Young triggermen, sensing opportunities or mid-level operatives resentful at being passed over for promotions or others with grievances almost always make a violent play for a bigger share of the pie. Old scores are usually settled as rival groups sense weakness and also try to move into new territory, leading to multi-sided violent confrontations that leave many dead. In addition, following a significant arrest there is almost always an internal probe to see who leaked the information to law enforcement, often leading to the killings of scores of suspected informants.

Most of that bloodletting will take place in Mexico, but some could spill into the United States, especially in Chicago. Guzmán had made the city one of his biggest distribution hubs in recent years. Guzmán’s organization had embedded in the Chicago Hispanic community, and had also begun widespread heroin distribution as well, according to my law enforcement sources. It is not clear why Chicago, but once senior cartel leaders embed themselves in a community, they bring up family and others they can trust. Some of those former Guzmán allies are likely to turn their guns on each other.

The border areas where his organization controls key crossing points are likely to be another focal point of violence between competing cartels or within the remaining fragments of the Sinoloa organization.

None of that, unfortunately, is likely to mean a noticeable decline in the amount of cocaine on U.S. streets. There is usually enough cocaine in the pipeline to cover any short-term slowdown in supply. As U.S. consumption has declined, according to Colombian and Mexican law enforcement officials, the surplus production is so great that it often takes a kilo of cocaine four to six months to move from Colombia to the streets of U.S. cities. Central America has turned into a vast warehouse for cocaine waiting to be moved to market.

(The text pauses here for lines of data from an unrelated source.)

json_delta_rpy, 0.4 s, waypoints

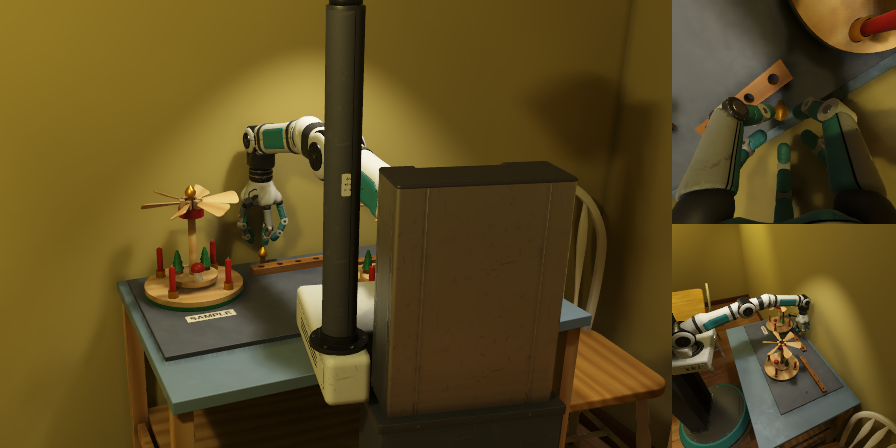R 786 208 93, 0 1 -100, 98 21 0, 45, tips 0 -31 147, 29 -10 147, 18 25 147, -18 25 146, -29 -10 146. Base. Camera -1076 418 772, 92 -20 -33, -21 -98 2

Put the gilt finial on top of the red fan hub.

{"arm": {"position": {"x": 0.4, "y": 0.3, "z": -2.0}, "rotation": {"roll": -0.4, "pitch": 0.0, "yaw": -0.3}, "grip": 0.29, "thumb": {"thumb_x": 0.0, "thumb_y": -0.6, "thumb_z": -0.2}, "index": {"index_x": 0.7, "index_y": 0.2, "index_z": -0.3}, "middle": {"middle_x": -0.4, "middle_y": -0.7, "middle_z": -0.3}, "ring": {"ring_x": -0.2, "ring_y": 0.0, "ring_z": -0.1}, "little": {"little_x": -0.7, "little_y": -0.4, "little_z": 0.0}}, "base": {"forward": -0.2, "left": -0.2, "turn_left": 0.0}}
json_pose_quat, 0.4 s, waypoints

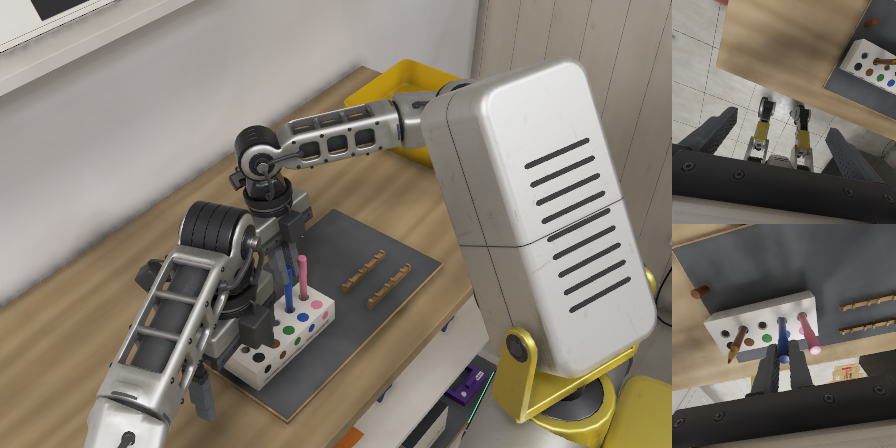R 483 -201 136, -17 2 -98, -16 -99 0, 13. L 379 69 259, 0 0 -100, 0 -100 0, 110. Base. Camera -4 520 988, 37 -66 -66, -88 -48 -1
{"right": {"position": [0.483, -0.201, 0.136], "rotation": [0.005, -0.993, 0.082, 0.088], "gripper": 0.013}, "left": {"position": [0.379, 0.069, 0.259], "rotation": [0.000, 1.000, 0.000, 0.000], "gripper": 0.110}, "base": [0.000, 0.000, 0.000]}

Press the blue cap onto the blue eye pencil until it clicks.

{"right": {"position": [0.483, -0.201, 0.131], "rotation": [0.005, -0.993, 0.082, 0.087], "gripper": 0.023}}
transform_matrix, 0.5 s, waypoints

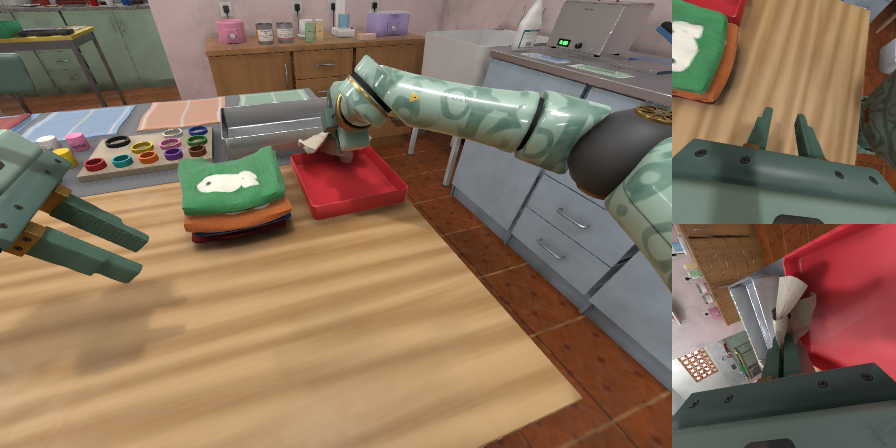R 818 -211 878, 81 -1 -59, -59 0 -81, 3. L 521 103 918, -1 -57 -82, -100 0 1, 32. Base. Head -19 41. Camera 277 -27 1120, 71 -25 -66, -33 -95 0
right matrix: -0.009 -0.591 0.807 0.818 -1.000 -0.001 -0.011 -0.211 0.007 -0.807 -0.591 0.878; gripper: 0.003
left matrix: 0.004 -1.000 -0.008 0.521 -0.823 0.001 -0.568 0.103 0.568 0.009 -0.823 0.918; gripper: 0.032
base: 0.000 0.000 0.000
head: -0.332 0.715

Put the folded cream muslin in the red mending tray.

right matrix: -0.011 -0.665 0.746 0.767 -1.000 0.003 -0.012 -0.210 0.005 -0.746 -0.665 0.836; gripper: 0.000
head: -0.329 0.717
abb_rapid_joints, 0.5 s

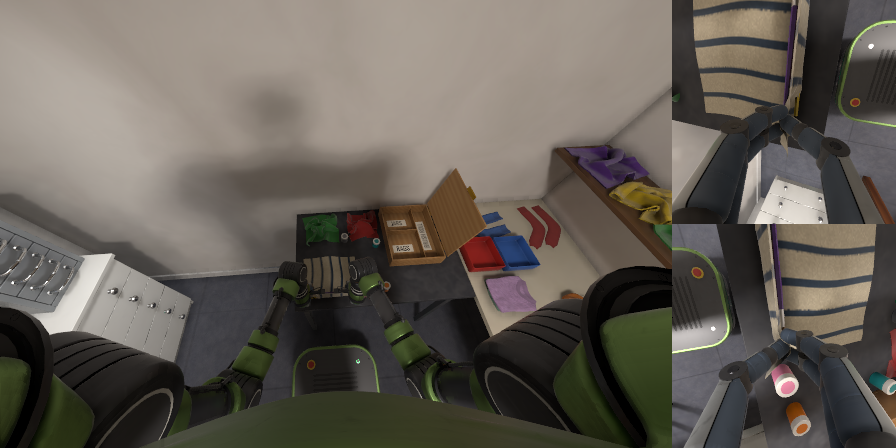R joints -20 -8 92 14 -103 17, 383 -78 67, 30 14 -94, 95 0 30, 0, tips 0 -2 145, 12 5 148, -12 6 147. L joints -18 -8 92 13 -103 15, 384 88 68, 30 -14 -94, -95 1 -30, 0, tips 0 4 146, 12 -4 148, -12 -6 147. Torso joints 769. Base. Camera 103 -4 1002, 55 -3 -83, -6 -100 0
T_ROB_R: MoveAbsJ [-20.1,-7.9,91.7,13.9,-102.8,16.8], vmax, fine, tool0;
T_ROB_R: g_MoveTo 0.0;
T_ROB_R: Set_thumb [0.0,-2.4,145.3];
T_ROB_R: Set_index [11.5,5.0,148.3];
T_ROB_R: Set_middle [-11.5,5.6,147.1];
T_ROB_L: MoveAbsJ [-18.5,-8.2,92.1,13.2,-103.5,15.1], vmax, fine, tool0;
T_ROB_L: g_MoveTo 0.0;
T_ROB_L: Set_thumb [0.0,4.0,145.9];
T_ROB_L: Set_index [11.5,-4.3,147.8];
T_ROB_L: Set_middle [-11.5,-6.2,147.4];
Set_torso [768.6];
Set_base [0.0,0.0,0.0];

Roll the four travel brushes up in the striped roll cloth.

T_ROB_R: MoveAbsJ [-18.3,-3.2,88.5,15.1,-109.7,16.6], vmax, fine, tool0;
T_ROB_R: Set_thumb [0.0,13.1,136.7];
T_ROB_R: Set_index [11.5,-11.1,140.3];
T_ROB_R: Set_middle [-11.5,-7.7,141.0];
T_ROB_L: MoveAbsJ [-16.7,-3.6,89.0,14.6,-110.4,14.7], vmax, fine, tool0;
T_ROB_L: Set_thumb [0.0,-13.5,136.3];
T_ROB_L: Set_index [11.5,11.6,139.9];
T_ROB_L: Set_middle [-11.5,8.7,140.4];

The second is that while smaller structures emerge and each one handles less than the prior cartel, the overall amount of cocaine moving generally stabilizes at its previous level after a few weeks, sparking price hiccups but little permanent change.

Yuri Cortéz/AFP
Yuri Cortéz/AFP

Guzmán’s arrest is good for the rule of law and good for Mexico because it destroys the myths of the invincible drug baron, much as Escobar’s death did in Colombia. It shows that ultimately a kingpin can be put out of business. What it doesn’t do, though, is suggest that the business itself is going anywhere.

Farah, president of IBI Consultants, covered the drug war for two decades at The Washington Post and specializes in organized crime in Latin America.